Open Measures focuses its attention on TikTok content that ranges from harassment, online disinformation, white supremacy, and dangerous conspiracies.
Truth Social is an American microblogging social network platform created by Trump Media & Technology Group. The site bills itself as a “Big Tent” social media platform and alternative to Twitter. It was listed publicly in October 2023 via special purpose acquisition company. The platform has been home to a host of conspiracies ranging from widespread voter fraud to QAnon tributes.
Founded in 2006, Vkontakte (VK) is a Russian social networking site. VK is based out of Saint Petersburg and considered to be the Russian Facebook. It was originally founded by the founders of Telegram and is still one of the most popular websites in Russia. It has light content moderation and loose enforcement on policy-violating content. In 2021, VK’s parent company (VK Group) sold majority ownership to Gazprom, effectively making VK a state-run company.

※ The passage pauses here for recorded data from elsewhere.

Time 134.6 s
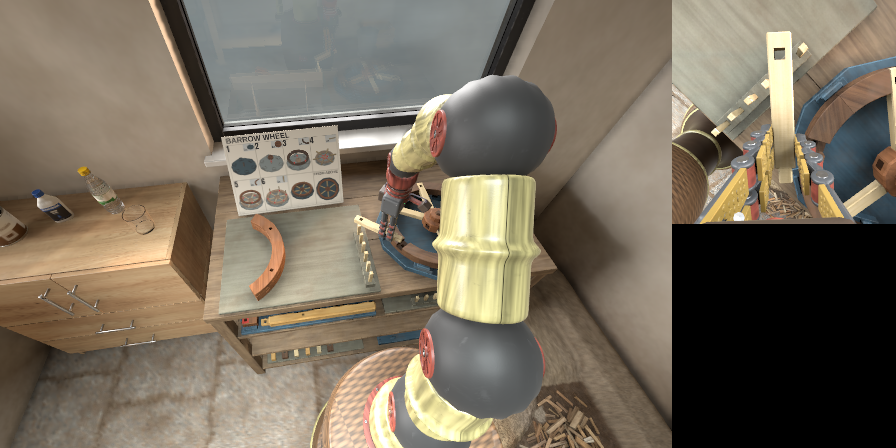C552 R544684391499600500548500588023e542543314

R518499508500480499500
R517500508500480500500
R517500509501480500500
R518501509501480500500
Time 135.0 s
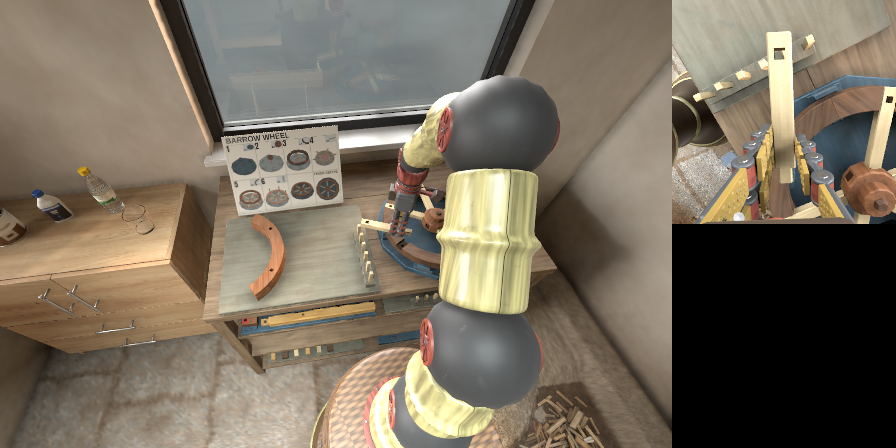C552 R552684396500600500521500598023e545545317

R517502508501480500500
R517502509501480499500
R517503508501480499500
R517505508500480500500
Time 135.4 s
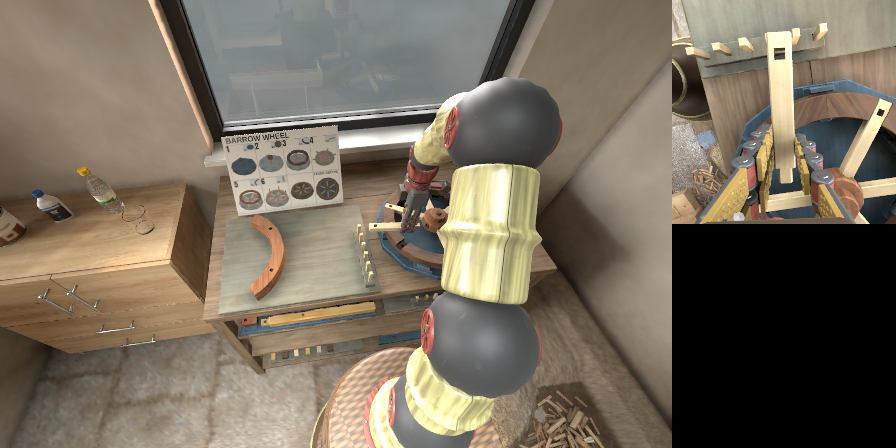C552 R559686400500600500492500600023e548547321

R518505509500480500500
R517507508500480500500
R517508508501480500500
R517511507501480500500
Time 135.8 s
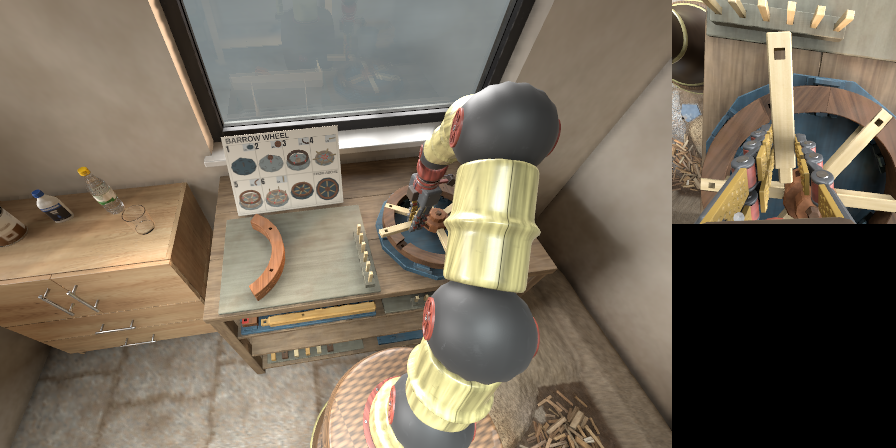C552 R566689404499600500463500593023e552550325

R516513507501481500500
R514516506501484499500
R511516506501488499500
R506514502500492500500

Wimkin is an American alt-tech social network founded in 2017. It promotes itself as a free speech alternative to traditional social media and the user experience is seen as a combination of Twitter and Facebook. Wimkin was pulled from major app stores in January of 2021 following calls to violence relating to the storm on the Capitol. The platform has since returned and maintains its lax policies on content moderation, describing itself as “100% Uncensored Social Media”.